- Other names: VPI
- Specialty: Oral and maxillofacial surgery

= Velopharyngeal inadequacy =

Velopharyngeal inadequacy is a malfunction of a velopharyngeal mechanism which is responsible for directing the transmission of sound energy and air pressure in both the oral cavity and the nasal cavity. When this mechanism is impaired in some way, the valve does not fully close, and a condition known as "velopharyngeal inadequacy" can develop. VPI can either be congenital or acquired later in life.

==Presentation==
===Relationship to cleft palate===
A cleft palate is one of the most common causes of VPI. Cleft palate is an anatomical abnormality that occurs in utero and is present at birth. This malformation can affect the lip and palate, or the palate only. A cleft palate can affect the mobility of the velopharyngeal valve, thereby resulting in VPI.

==Causes==
While cleft is the most common cause of VPI, other significant etiologies exist. These other causes are outlined in the chart below:

VPI flow chart compiled from the following sources: Johns, Rohrich & Awada, 2003 and Peterson-Falzone, Karnell, Hardin-Jones,& Trost-Cardamone, 2005

==Diagnosis==
===Classification===
The most frequent types of cleft palates are overt, submucous, and occult submucous.

==Treatment==
A common method to treat Velopharyngeal insufficiency is pharyngeal flap surgery, where tissue from the back of the mouth is used to close part of the gap. Other ways of treating velopharyngeal insufficiency is by placing a posterior nasopharyngeal wall implant (commonly cartilage or collagen) or type of soft palate lengthening procedure (i.e. VY palatoplasty).

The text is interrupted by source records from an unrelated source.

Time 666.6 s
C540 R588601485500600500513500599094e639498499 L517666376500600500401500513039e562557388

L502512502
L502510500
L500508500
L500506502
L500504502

==Inadequacy, insufficiency and incompetency==
Velopharyngeal insufficiency or incompetency are related labels for this phenomenon, in addition to most common generic- velopharyngeal inadequacy. Velopharyngeal insufficiency is the inability of the velopharyngeal sphincter to sufficiently separate the nasal cavity from the oral cavity during speech. Velopharyngeal incompetency occurs when the soft palate and the lateral/posterior pharyngeal walls fail to separate the oral cavity from the nasal cavity during speech. Although the definitions are similar, the etiologies correlated with each term differ slightly. However, in the field of medical professionals these terms are typically used interchangeably.